Wednesday, July 29, 2009

When Heat and Late 80's Hip-Hop Collide

I am sitting in my dark, dismal, mostly unpacked basement listening to N.W.A., and reflecting on my earlier conversation with Aron about how excessive heat creates murderous people. But this has really nothing to do with what I want to write about.

For the last couple years I have been fighting what I have come to call a severe case of "the cynicism." I came down with disease a couple of years ago when I went to a college that professed to have some sort of profound affect on ones spiritual life. Instead finding positive revelation and clarity, I came to realize that I really, truly, dislike a lot of people. They say stupid things, they do stupid things, and sometimes, they even look stupid. I quickly found myself trapped in a thick cloud of overwhelming disgust with so many things about the world with which I had previously had no problem. It didn't help that most of my friends were going through the same thing (yes, I had friends, despite my earlier statement about hating people).

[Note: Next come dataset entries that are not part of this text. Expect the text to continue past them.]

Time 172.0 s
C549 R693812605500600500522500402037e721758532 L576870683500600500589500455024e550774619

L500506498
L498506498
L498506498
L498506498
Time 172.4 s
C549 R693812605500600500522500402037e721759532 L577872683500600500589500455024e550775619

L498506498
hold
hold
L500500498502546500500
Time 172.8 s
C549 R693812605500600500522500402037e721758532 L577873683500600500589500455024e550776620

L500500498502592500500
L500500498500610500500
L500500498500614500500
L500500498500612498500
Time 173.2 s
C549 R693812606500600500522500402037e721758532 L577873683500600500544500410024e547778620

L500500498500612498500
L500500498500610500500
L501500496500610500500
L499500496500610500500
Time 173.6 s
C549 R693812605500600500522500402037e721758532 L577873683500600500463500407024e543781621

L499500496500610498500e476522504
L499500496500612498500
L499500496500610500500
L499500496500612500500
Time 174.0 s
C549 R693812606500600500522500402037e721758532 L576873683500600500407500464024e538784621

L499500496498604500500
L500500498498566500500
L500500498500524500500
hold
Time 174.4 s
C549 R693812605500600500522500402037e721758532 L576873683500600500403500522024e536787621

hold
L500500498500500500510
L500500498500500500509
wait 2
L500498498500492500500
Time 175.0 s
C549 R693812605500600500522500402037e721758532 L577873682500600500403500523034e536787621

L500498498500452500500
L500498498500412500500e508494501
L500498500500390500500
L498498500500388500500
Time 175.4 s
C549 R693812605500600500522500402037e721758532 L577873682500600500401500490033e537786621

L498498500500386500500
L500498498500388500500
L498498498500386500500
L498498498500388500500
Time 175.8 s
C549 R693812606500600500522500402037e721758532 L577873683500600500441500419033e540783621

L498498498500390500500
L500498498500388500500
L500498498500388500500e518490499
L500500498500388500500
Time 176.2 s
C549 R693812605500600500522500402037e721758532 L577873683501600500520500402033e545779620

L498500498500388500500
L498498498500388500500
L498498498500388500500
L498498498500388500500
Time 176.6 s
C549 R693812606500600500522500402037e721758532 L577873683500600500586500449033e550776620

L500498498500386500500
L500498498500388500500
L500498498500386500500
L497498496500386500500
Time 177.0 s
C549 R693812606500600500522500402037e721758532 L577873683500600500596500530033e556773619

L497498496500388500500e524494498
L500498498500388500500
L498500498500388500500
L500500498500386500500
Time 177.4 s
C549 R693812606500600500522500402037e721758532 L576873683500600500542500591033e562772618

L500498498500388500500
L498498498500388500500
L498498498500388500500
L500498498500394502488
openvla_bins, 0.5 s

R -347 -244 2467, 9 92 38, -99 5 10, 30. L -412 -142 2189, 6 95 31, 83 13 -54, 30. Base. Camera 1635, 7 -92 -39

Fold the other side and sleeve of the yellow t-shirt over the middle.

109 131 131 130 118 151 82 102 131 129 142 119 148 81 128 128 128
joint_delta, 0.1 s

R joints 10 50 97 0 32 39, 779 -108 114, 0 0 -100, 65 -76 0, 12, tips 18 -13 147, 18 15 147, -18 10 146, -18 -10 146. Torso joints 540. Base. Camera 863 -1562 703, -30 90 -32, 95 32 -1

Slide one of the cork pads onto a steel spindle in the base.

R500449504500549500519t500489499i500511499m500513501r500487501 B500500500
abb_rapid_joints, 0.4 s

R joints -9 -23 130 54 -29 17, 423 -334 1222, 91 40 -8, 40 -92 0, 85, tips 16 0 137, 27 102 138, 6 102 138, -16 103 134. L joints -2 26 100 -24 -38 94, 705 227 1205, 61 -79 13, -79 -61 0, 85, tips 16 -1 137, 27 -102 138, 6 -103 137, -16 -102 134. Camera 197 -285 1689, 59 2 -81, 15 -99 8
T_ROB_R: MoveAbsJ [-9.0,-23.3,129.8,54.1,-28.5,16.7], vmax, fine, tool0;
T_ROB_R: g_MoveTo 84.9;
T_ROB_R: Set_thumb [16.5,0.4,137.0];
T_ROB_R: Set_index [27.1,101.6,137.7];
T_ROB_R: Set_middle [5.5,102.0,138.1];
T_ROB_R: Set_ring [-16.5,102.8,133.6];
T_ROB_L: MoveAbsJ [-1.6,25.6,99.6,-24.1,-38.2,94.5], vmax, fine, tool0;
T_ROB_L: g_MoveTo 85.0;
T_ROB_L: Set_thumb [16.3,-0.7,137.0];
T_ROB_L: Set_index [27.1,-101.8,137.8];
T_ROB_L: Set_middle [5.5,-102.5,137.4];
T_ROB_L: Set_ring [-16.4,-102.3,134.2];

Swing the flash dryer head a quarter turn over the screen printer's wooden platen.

Sometime around the preparation to get married, I had to do some serious thinking about my cynical inclinations. "You know, Jesse," I told myself, "being grouchy about everything doesn't do you a whole lot of good. In fact, you kind of suck." So, there you have it. I realized that being so cynical about everything had really taken away the joy from a lot of wonderful things in my life. I try now to focus on being critical rather than cynical, a big distinction. For me, being critical means to take a thoughtful look at the world around. Why do I feel they way I do or think the way I think? Then, being critical encourages me to take action. Cynicism, on the other hand, only made me a sedentary, whinny jerk. Don't get me wrong, I am not fully recovered. Also, cynical people tend to have my favorite senses of humor.

In regards to teaching, I see clearly the danger in being cynical (how many more times can I use that word in this post). I figure, the harder I work now at redirecting those tendencies, the better off I will be when I get into the classroom.